An SMSF trustee who approaches an Australian lender seeking to refinance an existing property held under a limited recourse borrowing arrangement (LRBA) encounters a structural prohibition, not a credit policy preference. The request is almost always met with an outright refusal. The reason is not a shortage of loan products, nor a lender’s risk appetite. The limit arises from the statutory framework—principally Section 67A of the Superannuation Industry (Supervision) Act 1993 (SIS Act) and the interpretive rulings of the Australian Taxation Office. At 30 June 2023, SMSFs reported LRBA assets of $58.6 billion, representing approximately 6.6 per cent of total SMSF assets (ATO, Self Managed Super Fund Quarterly Statistical Report, September 2023). Despite the scale of that asset pool, a refinance of an existing LRBA property remains the narrowest of gateways. The following analysis explains why existing SMSF property loans are functionally locked in.

Legislative Foundation: Section 67A and the Single Asset Rule

SMSF Property Refinance Limits: Why You Can’t Refinance Existing

The borrowing power of an SMSF is not a general power. Section 67A of the SIS Act provides a carve‑out from the general prohibition against an SMSF giving a charge over its assets. To fall within the carve‑out, the arrangement must satisfy seven cumulative conditions. Two conditions are directly fatal to most refinancing proposals.

The first is that the borrowed monies must be applied for the acquisition of a single acquirable asset (paragraph 67A(1)(a)). The asset must be one that the SMSF is not otherwise prohibited from acquiring. The second is that the asset must be one the SMSF could acquire directly; the borrowing cannot fund improvements, repairs or any alteration that changes the character of the asset. Once the initial acquisition is complete, the borrowing container is exhausted. Any new advance that increases the principal or alters the asset security beyond the original acquirable asset immediately falls outside the Section 67A safe harbour. The Full Federal Court’s reasoning in Commissioner of Taxation v B Blood S Pty Ltd (2019) underscores that the asset acquired under the LRBA must be identified with precision at inception. A refinance that introduces additional funds—even if secured against the same property—creates a new borrowing for a purpose other than the acquisition of the identified single acquirable asset.
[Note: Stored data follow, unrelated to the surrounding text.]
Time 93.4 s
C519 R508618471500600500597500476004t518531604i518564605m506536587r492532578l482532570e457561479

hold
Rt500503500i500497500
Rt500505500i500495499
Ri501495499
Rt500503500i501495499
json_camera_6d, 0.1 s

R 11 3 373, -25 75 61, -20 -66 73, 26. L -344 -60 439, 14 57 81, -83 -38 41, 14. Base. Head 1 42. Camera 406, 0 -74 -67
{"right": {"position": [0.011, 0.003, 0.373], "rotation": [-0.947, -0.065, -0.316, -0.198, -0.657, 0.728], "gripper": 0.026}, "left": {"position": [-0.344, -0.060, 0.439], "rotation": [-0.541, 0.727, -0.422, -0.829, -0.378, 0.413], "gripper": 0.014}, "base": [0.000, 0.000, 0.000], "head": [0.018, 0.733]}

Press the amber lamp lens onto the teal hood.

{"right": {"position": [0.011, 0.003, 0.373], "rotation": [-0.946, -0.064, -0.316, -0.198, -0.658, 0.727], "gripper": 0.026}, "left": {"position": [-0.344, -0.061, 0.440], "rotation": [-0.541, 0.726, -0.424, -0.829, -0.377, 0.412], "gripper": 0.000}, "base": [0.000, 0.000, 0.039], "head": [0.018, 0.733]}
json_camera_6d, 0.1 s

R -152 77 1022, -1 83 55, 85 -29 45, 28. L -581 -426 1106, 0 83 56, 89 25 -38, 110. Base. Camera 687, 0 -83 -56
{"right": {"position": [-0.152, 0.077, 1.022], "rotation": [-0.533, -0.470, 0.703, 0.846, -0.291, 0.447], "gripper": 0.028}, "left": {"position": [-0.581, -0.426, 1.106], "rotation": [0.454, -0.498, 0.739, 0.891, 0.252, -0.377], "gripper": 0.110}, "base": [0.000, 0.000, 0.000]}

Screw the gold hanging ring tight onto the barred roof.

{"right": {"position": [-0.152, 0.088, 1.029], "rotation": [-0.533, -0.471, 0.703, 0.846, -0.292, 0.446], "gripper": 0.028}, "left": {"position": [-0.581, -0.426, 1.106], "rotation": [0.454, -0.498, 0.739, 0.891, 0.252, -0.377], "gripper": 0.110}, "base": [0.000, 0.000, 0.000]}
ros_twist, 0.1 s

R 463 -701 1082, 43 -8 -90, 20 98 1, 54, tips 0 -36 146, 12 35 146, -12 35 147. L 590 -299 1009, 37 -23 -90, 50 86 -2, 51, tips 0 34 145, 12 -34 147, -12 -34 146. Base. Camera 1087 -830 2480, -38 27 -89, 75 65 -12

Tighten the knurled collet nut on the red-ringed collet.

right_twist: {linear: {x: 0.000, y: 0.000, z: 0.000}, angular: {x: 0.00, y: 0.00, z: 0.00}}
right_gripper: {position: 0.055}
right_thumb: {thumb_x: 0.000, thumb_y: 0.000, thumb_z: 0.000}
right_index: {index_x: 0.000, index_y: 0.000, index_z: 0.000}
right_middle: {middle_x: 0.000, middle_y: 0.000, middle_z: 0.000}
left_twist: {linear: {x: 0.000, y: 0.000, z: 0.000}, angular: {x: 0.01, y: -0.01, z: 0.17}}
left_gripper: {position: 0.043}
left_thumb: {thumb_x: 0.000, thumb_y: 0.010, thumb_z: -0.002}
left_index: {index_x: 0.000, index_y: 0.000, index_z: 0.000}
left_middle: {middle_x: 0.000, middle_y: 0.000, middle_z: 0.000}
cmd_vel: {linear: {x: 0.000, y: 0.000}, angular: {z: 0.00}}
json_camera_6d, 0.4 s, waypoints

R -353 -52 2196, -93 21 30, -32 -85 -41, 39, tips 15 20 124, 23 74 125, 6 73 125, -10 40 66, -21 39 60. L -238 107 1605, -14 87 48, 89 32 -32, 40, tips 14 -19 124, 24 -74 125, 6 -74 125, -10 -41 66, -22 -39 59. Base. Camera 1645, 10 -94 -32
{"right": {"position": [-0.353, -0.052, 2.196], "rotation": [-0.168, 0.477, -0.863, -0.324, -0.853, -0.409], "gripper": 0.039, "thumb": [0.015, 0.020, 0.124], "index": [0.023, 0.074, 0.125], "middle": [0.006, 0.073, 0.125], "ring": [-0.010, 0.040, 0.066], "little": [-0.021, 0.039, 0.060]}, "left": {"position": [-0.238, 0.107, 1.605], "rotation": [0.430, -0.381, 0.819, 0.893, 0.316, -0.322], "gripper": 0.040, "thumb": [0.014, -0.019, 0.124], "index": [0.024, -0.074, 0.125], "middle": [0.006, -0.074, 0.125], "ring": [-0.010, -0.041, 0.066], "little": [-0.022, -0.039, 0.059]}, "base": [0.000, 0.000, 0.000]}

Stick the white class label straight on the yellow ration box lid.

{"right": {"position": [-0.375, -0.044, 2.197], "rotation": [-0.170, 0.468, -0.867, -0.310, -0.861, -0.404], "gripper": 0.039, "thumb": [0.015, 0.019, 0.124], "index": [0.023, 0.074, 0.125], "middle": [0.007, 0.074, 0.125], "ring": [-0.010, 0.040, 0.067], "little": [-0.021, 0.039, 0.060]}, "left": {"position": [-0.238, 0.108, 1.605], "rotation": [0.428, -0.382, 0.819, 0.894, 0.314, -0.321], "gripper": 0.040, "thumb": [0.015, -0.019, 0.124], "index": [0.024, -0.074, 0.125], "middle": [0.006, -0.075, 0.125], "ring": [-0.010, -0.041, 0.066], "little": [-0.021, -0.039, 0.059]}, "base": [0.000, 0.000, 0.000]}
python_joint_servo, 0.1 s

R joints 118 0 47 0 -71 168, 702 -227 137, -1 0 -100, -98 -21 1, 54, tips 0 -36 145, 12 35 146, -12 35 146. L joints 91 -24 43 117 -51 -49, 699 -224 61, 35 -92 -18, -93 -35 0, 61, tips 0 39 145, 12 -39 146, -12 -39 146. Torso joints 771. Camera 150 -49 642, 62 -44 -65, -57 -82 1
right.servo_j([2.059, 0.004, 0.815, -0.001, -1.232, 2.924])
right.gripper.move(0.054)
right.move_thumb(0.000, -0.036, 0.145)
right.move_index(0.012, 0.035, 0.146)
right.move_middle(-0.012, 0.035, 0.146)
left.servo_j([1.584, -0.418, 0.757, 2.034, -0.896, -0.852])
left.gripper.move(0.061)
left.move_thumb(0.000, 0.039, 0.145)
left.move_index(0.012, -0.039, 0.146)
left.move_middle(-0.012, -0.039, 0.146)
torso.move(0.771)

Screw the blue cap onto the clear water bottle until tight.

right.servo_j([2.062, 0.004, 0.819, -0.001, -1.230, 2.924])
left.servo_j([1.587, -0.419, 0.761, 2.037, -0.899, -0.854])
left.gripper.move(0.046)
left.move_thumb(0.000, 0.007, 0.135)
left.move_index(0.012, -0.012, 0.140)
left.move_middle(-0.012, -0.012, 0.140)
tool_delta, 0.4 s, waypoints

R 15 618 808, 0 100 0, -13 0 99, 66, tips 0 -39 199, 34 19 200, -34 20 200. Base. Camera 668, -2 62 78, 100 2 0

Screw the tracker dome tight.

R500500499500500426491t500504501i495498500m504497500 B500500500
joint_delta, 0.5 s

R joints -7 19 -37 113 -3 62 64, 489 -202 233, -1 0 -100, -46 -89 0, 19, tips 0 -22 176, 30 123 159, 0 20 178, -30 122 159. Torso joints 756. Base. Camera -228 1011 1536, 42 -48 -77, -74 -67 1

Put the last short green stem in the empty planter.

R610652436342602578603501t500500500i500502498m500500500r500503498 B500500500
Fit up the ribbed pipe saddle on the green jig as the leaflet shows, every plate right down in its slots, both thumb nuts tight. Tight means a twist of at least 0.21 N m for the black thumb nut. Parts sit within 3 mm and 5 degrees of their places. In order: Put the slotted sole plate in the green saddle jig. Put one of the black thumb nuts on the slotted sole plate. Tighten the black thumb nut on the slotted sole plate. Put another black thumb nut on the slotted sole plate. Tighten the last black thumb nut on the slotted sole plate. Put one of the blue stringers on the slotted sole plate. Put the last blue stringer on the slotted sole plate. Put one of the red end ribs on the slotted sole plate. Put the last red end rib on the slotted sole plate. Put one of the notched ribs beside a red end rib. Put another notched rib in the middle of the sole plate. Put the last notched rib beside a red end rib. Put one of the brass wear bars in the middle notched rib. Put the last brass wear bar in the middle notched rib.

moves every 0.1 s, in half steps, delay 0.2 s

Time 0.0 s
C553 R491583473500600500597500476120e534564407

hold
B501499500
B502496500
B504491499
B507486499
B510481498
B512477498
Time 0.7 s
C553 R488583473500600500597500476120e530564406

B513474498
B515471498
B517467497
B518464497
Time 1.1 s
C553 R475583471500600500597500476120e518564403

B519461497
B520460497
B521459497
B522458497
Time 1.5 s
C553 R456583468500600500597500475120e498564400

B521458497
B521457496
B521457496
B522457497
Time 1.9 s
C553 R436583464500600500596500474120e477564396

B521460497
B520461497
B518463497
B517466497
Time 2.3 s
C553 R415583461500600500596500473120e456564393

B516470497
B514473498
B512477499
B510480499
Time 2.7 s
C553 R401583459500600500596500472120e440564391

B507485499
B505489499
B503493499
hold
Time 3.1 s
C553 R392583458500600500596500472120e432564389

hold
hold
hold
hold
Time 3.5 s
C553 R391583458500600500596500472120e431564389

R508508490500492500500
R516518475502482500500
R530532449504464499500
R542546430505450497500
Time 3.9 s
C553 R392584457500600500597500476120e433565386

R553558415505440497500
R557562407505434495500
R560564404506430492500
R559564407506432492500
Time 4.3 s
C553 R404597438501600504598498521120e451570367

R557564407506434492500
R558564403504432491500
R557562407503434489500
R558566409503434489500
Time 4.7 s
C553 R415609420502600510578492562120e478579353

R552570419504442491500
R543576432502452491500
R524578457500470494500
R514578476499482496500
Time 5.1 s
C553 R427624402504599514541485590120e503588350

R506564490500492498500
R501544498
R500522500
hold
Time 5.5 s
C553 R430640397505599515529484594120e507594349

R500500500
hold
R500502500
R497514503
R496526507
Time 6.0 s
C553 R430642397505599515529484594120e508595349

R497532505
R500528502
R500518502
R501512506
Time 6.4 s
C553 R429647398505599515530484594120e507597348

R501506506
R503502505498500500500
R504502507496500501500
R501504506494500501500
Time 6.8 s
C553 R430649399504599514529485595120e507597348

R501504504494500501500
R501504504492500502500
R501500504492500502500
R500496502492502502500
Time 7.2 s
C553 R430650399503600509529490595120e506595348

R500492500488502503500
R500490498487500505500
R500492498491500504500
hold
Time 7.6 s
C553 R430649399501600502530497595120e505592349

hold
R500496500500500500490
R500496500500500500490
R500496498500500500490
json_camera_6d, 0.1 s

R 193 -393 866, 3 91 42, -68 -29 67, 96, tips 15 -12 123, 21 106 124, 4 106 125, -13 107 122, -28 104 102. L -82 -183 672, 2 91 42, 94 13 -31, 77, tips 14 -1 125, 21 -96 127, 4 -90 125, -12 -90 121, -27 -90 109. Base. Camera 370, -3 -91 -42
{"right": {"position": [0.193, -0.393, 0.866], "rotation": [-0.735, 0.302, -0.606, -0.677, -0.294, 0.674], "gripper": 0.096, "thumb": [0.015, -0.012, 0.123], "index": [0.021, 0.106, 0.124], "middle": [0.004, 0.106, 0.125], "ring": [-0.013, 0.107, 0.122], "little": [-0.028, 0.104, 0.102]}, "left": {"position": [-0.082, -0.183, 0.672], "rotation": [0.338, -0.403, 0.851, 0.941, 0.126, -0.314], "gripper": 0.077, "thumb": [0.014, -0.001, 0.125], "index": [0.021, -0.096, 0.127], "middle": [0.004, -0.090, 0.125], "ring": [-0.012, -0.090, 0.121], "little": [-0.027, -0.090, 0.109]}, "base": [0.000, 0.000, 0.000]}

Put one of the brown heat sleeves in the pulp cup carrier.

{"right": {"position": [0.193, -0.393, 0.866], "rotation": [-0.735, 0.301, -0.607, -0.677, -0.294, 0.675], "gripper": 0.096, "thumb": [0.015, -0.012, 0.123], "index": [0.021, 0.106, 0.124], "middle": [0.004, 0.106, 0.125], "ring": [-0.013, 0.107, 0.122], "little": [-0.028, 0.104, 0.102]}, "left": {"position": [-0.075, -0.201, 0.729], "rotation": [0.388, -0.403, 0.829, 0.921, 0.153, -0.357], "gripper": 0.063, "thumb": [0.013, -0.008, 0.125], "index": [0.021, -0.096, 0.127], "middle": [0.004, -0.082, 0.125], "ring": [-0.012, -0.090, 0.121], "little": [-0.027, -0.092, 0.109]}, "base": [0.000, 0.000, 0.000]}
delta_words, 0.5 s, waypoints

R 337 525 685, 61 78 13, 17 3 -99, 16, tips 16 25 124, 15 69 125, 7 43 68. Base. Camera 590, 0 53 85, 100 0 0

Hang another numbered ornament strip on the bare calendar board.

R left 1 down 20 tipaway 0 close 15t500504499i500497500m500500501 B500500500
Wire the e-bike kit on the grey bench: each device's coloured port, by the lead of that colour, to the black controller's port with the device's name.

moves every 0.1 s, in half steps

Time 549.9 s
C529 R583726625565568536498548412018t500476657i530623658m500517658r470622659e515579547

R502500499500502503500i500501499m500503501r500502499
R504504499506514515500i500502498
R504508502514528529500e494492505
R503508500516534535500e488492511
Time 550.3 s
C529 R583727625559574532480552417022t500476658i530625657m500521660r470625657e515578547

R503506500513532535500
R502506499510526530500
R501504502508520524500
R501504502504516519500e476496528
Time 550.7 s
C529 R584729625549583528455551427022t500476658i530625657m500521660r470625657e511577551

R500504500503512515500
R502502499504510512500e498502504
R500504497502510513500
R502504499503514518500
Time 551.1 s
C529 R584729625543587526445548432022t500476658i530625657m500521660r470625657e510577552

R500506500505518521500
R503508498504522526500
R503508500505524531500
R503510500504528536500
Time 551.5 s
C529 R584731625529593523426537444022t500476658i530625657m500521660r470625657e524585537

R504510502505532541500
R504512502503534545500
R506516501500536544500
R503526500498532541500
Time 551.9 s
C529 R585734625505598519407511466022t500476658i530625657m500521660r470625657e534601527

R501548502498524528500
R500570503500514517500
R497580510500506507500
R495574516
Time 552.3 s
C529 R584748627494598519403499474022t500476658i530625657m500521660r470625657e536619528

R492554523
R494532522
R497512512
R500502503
The ATO’s interpretive ruling SMSFR 2012/1 further tightens the boundary. The ruling states that the borrowing must be used solely to acquire the asset and meet expenses directly connected to the acquisition (such as stamp duty and conveyancing fees). If an SMSF enters a new loan with a higher principal to pay out the original loan and release cash, the additional sum is not applied for acquisition. It is applied for a purpose outside the borrowing exception. The loan ceases to be a complying LRBA on the day the new facility is executed.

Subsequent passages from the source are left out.